The Food Almanac: April 5, 2011
In The Food Almanac, Tom Fitzmorris of the online newsletter, The New Orleans Menu notes food facts and sayings.
Legends of American Dining
Owen Edward Brennan was born today in 1910. He founded Brennan's in New Orleans, which expanded to become one of the most influential and successful family-owned restaurant groups. He was later joined in the business by his brother, sisters, and sons. What came out of that combination was a style of grand dining that dominated New Orleans for decades.
Legends in Winemaking
Today in 1994, André Tchelistcheff died, ending the most influential career in the history of California winemaking. Born in 1901 in Russia, Tchelistcheff worked in the French wine business before going to California as Prohibition ended. At Beaulieu Vineyards he pioneered methods of winemaking and wine marketing that made them what they are today. Tchelitscheff planted French grape varieties and blended wines in a French way, but used American oak barrels for aging. He also was the first to use cold fermentation, and developed methods for protecting vines from disease and frost. His laboratory and wine library was the most respected source of information about viticulture for decades. When you drink a Napa wine especially, you are benefiting from Tchelistcheff's legacy.
Legends in Seeds
W. Atlee Burpee, who founded the seed company that bears his name, was born today in 1858. His company sold seeds nationwide by mail order, and the varieties of plants whose seeds he sold became dominant just by that fact.
Legends in Dairy
Today in 1881, Edwing Houston and Elihu Thomson received a patent for a centrifuge that separated cream from raw milk. It made possible all those creamy soups and sauces we love so much. Cream — is practically a sauce unto itself — is a magic ingredient. So much so that restaurants overuse it, sometimes winding up with too many dishes that taste the same. When you find more than fifteen percent of a restaurant's non-dessert menu made with a substantial amount of cream, you are in a restaurant with a failure of imagination.
Eating Calendar
In honor of Owen Brennan — whose grand Breakfast at Brennan's redefined the upper limits of that meal — today is Fancy Poached Eggs Day. Most of the egg creations on Brennan's menu were French classics. It shortly became clear that the ones people liked most were poached eggs (which few restaurants offered in the 1940s) set atop some flavorful food (ham, crabmeat, creamed spinach), and covered with hollandaise. From that came the endless variations we find today in any restaurant that serves Sunday brunch. The restaurants love such dishes: few menu items carry as low a food cost percentage as do eggs.
Deft Dining Rule #168
If you want to see how good a breakfast chef is, ask for coddled or shirred eggs. If they make either without question, you have a winner.

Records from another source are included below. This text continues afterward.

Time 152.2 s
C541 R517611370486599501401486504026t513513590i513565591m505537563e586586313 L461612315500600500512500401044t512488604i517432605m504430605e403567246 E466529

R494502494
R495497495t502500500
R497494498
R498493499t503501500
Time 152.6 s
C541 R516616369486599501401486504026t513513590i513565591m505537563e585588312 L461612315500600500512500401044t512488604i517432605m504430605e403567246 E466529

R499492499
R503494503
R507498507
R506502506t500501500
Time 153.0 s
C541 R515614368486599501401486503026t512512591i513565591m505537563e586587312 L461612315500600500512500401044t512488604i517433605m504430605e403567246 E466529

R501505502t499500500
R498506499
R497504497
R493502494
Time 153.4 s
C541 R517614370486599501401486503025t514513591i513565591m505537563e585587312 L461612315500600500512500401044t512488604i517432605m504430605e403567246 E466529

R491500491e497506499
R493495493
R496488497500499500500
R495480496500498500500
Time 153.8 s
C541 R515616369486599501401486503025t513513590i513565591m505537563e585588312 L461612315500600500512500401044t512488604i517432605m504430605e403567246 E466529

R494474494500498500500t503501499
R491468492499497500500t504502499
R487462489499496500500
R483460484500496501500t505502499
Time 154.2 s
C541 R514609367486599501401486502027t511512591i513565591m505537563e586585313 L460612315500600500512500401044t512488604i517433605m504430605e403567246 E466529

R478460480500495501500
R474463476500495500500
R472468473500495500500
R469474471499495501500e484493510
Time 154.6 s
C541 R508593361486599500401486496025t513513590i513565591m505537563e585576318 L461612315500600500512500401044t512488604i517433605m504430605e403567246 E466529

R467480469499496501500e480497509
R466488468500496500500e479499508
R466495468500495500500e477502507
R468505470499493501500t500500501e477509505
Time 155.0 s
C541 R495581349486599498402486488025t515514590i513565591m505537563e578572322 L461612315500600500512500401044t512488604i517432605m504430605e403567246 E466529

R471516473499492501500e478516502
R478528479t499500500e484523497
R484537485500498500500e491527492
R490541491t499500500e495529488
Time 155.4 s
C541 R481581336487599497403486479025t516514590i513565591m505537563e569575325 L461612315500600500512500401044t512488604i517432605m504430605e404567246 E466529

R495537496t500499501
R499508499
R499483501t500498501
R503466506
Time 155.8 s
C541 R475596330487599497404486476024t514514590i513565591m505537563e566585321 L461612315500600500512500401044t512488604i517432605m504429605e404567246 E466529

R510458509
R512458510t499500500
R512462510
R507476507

On this day in 1930, Mohandas Gandhi took a group of his followers to a salt flat and began collecting salt from the ground, in defiance of a British rule that all salt had to be bought from England. He was arrested immediately, but scored a moral victory.
Gourmet Geography
Salt Flat is a ghost town on the high plains of West Texas, with the towering Guadalupe Mountains in the northeast. It's well-named; lakes in the area dry up and leave salt deposits behind. A dispute as to who owned them led to a war among the settlers in the 1870s. The Texas Rangers were called in and settled it, but not until a dozen men had been killed. This is dramatic, wild desert country. And you can eat there, at the Salt Flat Cafe, about the only thing left in town.
Edible Dictionary
fleur de sel, French, n. — Literally, flower of salt. That is a good description of the salt crystals that form when the salt water off the coast of northern France — notably in Brittany — is evaporated. The crystals are made not only of salt, but also other minerals in the water. Sometimes a kind of pink algae that can live in brine is also present in the final product. All of these impurities add flavor complexity — and expense — to fleur de sel. You'd use it more to season food at the table than in recipes requiring a teaspoon of salt in a quart of water, say. It's ironic that the goal of saltmakers for millennia was to produce pure salt. Fleur de sel and other gourmet varieties of salt are distinguished by their impurities.
The Old Kitchen Sage Sez
Non-iodized table salt is the purest salt in the history of salt-making. I can't think of a reason not to use it.
Food Namesakes
Alberto "Cubby" Broccoli, the producer of the James Bond movies, was born today in 1909. Not only does he have a food name, but one of his ancestors actually created the vegetable by hybridizing cauliflower. Gregory Peck was born today in 1916. Daniel Bakeman was the last surviving soldier from the Revolutionary War when he died today in 1869. The Lord of the Satsuma Clan, which lived on the island of Kyushu in Japan, invaded Okinawa on this date in 1609.
Words to Eat By
"Without butter, without eggs, there is no reason to come to France." — Chef Paul Bocuse.
Words to Drink By
"Bad news isn't wine. It doesn't improve with age." — Colin Powell, former Secretary of State, born today in 1937.